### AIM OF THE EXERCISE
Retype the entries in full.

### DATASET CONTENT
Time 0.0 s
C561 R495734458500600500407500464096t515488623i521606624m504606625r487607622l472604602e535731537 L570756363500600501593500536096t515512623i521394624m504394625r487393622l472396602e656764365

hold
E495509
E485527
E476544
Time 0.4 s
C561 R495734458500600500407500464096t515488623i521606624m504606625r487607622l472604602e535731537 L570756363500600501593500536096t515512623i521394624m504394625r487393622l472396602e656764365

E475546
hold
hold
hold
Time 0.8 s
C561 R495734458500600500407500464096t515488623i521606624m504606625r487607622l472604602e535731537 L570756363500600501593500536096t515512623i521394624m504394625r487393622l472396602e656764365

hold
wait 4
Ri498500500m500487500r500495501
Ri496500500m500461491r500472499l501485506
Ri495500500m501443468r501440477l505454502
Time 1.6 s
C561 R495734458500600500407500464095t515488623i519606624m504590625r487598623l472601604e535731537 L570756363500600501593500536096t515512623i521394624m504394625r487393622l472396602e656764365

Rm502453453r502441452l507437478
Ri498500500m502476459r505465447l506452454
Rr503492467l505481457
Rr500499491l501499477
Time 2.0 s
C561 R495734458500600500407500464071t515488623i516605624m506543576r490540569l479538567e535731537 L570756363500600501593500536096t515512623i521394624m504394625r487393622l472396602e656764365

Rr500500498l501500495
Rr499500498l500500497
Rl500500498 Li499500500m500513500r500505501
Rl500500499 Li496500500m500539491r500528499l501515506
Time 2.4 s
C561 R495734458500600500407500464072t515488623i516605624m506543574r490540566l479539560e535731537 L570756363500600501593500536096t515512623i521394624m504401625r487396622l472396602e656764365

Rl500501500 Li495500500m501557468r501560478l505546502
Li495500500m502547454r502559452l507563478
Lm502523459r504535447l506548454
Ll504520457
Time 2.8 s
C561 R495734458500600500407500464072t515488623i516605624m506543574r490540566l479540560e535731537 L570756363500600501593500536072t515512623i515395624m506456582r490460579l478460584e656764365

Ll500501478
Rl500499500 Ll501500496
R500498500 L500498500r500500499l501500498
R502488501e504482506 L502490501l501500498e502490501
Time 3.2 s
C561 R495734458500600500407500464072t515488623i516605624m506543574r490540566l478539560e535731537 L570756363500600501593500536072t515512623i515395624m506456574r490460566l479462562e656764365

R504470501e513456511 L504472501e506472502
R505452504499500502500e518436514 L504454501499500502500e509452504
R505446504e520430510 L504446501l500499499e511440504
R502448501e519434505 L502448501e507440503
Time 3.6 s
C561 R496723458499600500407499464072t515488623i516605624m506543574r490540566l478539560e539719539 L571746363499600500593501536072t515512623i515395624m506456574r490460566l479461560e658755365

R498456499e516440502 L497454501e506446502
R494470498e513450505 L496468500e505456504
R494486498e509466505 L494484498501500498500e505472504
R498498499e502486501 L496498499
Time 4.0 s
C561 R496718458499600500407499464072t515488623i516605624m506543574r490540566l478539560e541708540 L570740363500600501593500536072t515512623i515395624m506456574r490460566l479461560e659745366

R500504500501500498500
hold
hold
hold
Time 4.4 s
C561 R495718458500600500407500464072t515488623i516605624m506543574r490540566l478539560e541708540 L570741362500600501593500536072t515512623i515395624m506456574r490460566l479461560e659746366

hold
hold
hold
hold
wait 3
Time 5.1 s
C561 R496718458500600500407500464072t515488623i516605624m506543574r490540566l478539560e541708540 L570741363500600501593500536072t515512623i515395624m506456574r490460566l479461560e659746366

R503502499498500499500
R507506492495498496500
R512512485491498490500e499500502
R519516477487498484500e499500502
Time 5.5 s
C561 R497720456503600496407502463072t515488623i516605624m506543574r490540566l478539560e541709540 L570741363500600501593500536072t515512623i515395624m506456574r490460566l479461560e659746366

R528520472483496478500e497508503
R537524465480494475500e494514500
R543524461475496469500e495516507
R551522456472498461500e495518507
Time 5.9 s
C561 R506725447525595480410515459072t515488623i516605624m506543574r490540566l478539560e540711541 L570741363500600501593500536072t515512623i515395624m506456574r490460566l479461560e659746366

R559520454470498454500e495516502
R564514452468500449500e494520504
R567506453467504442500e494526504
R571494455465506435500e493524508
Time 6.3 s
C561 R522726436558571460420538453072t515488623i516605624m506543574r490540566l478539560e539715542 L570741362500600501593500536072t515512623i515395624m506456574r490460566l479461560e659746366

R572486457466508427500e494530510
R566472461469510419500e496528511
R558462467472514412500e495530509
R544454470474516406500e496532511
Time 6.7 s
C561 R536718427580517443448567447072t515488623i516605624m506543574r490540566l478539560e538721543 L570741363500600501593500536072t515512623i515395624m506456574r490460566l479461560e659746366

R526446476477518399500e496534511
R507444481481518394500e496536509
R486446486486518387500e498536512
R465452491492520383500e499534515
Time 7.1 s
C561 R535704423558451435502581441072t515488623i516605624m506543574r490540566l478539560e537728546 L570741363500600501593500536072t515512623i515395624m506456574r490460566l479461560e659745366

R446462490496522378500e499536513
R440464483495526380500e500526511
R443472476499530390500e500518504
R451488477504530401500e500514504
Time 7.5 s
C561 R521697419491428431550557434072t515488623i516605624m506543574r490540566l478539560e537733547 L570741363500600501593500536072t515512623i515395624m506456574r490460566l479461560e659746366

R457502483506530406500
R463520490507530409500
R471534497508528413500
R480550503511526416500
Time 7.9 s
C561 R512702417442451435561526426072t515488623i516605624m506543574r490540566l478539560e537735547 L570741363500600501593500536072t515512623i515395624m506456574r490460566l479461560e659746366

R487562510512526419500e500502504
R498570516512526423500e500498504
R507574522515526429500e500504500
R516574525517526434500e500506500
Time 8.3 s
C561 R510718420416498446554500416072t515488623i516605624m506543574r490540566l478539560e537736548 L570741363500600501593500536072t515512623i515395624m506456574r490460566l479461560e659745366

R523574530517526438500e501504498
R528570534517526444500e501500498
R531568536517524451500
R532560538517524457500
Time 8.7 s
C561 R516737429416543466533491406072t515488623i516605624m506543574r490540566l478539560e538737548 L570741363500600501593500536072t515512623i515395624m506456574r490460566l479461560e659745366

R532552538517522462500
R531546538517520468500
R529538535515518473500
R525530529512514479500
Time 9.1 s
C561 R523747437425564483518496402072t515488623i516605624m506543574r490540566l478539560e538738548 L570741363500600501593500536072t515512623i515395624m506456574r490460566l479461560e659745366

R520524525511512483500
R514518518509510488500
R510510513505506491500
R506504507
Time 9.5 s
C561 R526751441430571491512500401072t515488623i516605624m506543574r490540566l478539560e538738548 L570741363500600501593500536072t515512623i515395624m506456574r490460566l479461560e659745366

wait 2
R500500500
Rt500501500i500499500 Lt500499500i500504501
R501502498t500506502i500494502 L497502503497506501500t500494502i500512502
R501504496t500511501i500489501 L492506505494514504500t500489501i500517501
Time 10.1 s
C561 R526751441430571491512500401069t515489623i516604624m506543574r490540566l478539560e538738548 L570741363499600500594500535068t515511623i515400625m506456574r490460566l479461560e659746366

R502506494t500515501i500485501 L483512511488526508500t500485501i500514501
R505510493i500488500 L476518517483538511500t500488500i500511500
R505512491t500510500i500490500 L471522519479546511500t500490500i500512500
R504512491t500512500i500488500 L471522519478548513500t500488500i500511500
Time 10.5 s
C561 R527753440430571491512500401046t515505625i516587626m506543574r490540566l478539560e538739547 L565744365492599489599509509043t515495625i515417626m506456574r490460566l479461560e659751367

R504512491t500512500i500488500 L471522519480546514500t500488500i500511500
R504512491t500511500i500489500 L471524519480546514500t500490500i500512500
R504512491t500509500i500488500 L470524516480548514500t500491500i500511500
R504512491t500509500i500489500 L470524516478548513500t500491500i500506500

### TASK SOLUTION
Time 0.0 s
C561 R495734458500600500407500464096t515488623i521606624m504606625r487607622l472604602e535731537 L570756363500600501593500536096t515512623i521394624m504394625r487393622l472396602e656764365

hold
E495509
E485527
E476544
Time 0.4 s
C561 R495734458500600500407500464096t515488623i521606624m504606625r487607622l472604602e535731537 L570756363500600501593500536096t515512623i521394624m504394625r487393622l472396602e656764365

E475546
hold
hold
hold
Time 0.8 s
C561 R495734458500600500407500464096t515488623i521606624m504606625r487607622l472604602e535731537 L570756363500600501593500536096t515512623i521394624m504394625r487393622l472396602e656764365

hold
wait 4
Ri498500500m500487500r500495501
Ri496500500m500461491r500472499l501485506
Ri495500500m501443468r501440477l505454502
Time 1.6 s
C561 R495734458500600500407500464095t515488623i519606624m504590625r487598623l472601604e535731537 L570756363500600501593500536096t515512623i521394624m504394625r487393622l472396602e656764365

Rm502453453r502441452l507437478
Ri498500500m502476459r505465447l506452454
Rr503492467l505481457
Rr500499491l501499477
Time 2.0 s
C561 R495734458500600500407500464071t515488623i516605624m506543576r490540569l479538567e535731537 L570756363500600501593500536096t515512623i521394624m504394625r487393622l472396602e656764365

Rr500500498l501500495
Rr499500498l500500497
Rl500500498 Li499500500m500513500r500505501
Rl500500499 Li496500500m500539491r500528499l501515506
Time 2.4 s
C561 R495734458500600500407500464072t515488623i516605624m506543574r490540566l479539560e535731537 L570756363500600501593500536096t515512623i521394624m504401625r487396622l472396602e656764365

Rl500501500 Li495500500m501557468r501560478l505546502
Li495500500m502547454r502559452l507563478
Lm502523459r504535447l506548454
Ll504520457
Time 2.8 s
C561 R495734458500600500407500464072t515488623i516605624m506543574r490540566l479540560e535731537 L570756363500600501593500536072t515512623i515395624m506456582r490460579l478460584e656764365

Ll500501478
Rl500499500 Ll501500496
R500498500 L500498500r500500499l501500498
R502488501e504482506 L502490501l501500498e502490501
Time 3.2 s
C561 R495734458500600500407500464072t515488623i516605624m506543574r490540566l478539560e535731537 L570756363500600501593500536072t515512623i515395624m506456574r490460566l479462562e656764365

R504470501e513456511 L504472501e506472502
R505452504499500502500e518436514 L504454501499500502500e509452504
R505446504e520430510 L504446501l500499499e511440504
R502448501e519434505 L502448501e507440503
Time 3.6 s
C561 R496723458499600500407499464072t515488623i516605624m506543574r490540566l478539560e539719539 L571746363499600500593501536072t515512623i515395624m506456574r490460566l479461560e658755365

R498456499e516440502 L497454501e506446502
R494470498e513450505 L496468500e505456504
R494486498e509466505 L494484498501500498500e505472504
R498498499e502486501 L496498499
Time 4.0 s
C561 R496718458499600500407499464072t515488623i516605624m506543574r490540566l478539560e541708540 L570740363500600501593500536072t515512623i515395624m506456574r490460566l479461560e659745366

R500504500501500498500
hold
hold
hold
Time 4.4 s
C561 R495718458500600500407500464072t515488623i516605624m506543574r490540566l478539560e541708540 L570741362500600501593500536072t515512623i515395624m506456574r490460566l479461560e659746366

hold
hold
hold
hold
wait 3
Time 5.1 s
C561 R496718458500600500407500464072t515488623i516605624m506543574r490540566l478539560e541708540 L570741363500600501593500536072t515512623i515395624m506456574r490460566l479461560e659746366

R503502499498500499500
R507506492495498496500
R512512485491498490500e499500502
R519516477487498484500e499500502
Time 5.5 s
C561 R497720456503600496407502463072t515488623i516605624m506543574r490540566l478539560e541709540 L570741363500600501593500536072t515512623i515395624m506456574r490460566l479461560e659746366

R528520472483496478500e497508503
R537524465480494475500e494514500
R543524461475496469500e495516507
R551522456472498461500e495518507
Time 5.9 s
C561 R506725447525595480410515459072t515488623i516605624m506543574r490540566l478539560e540711541 L570741363500600501593500536072t515512623i515395624m506456574r490460566l479461560e659746366

R559520454470498454500e495516502
R564514452468500449500e494520504
R567506453467504442500e494526504
R571494455465506435500e493524508
Time 6.3 s
C561 R522726436558571460420538453072t515488623i516605624m506543574r490540566l478539560e539715542 L570741362500600501593500536072t515512623i515395624m506456574r490460566l479461560e659746366

R572486457466508427500e494530510
R566472461469510419500e496528511
R558462467472514412500e495530509
R544454470474516406500e496532511
Time 6.7 s
C561 R536718427580517443448567447072t515488623i516605624m506543574r490540566l478539560e538721543 L570741363500600501593500536072t515512623i515395624m506456574r490460566l479461560e659746366

R526446476477518399500e496534511
R507444481481518394500e496536509
R486446486486518387500e498536512
R465452491492520383500e499534515
Time 7.1 s
C561 R535704423558451435502581441072t515488623i516605624m506543574r490540566l478539560e537728546 L570741363500600501593500536072t515512623i515395624m506456574r490460566l479461560e659745366

R446462490496522378500e499536513
R440464483495526380500e500526511
R443472476499530390500e500518504
R451488477504530401500e500514504
Time 7.5 s
C561 R521697419491428431550557434072t515488623i516605624m506543574r490540566l478539560e537733547 L570741363500600501593500536072t515512623i515395624m506456574r490460566l479461560e659746366

R457502483506530406500
R463520490507530409500
R471534497508528413500
R480550503511526416500
Time 7.9 s
C561 R512702417442451435561526426072t515488623i516605624m506543574r490540566l478539560e537735547 L570741363500600501593500536072t515512623i515395624m506456574r490460566l479461560e659746366

R487562510512526419500e500502504
R498570516512526423500e500498504
R507574522515526429500e500504500
R516574525517526434500e500506500
Time 8.3 s
C561 R510718420416498446554500416072t515488623i516605624m506543574r490540566l478539560e537736548 L570741363500600501593500536072t515512623i515395624m506456574r490460566l479461560e659745366

R523574530517526438500e501504498
R528570534517526444500e501500498
R531568536517524451500
R532560538517524457500
Time 8.7 s
C561 R516737429416543466533491406072t515488623i516605624m506543574r490540566l478539560e538737548 L570741363500600501593500536072t515512623i515395624m506456574r490460566l479461560e659745366

R532552538517522462500
R531546538517520468500
R529538535515518473500
R525530529512514479500
Time 9.1 s
C561 R523747437425564483518496402072t515488623i516605624m506543574r490540566l478539560e538738548 L570741363500600501593500536072t515512623i515395624m506456574r490460566l479461560e659745366

R520524525511512483500
R514518518509510488500
R510510513505506491500
R506504507
Time 9.5 s
C561 R526751441430571491512500401072t515488623i516605624m506543574r490540566l478539560e538738548 L570741363500600501593500536072t515512623i515395624m506456574r490460566l479461560e659745366

wait 2
R500500500
Rt500501500i500499500 Lt500499500i500504501
R501502498t500506502i500494502 L497502503497506501500t500494502i500512502
R501504496t500511501i500489501 L492506505494514504500t500489501i500517501
Time 10.1 s
C561 R526751441430571491512500401069t515489623i516604624m506543574r490540566l478539560e538738548 L570741363499600500594500535068t515511623i515400625m506456574r490460566l479461560e659746366

R502506494t500515501i500485501 L483512511488526508500t500485501i500514501
R505510493i500488500 L476518517483538511500t500488500i500511500
R505512491t500510500i500490500 L471522519479546511500t500490500i500512500
R504512491t500512500i500488500 L471522519478548513500t500488500i500511500
Time 10.5 s
C561 R527753440430571491512500401046t515505625i516587626m506543574r490540566l478539560e538739547 L565744365492599489599509509043t515495625i515417626m506456574r490460566l479461560e659751367

R504512491t500512500i500488500 L471522519480546514500t500488500i500511500
R504512491t500511500i500489500 L471524519480546514500t500490500i500512500
R504512491t500509500i500488500 L470524516480548514500t500491500i500511500
R504512491t500509500i500489500 L470524516478548513500t500491500i500506500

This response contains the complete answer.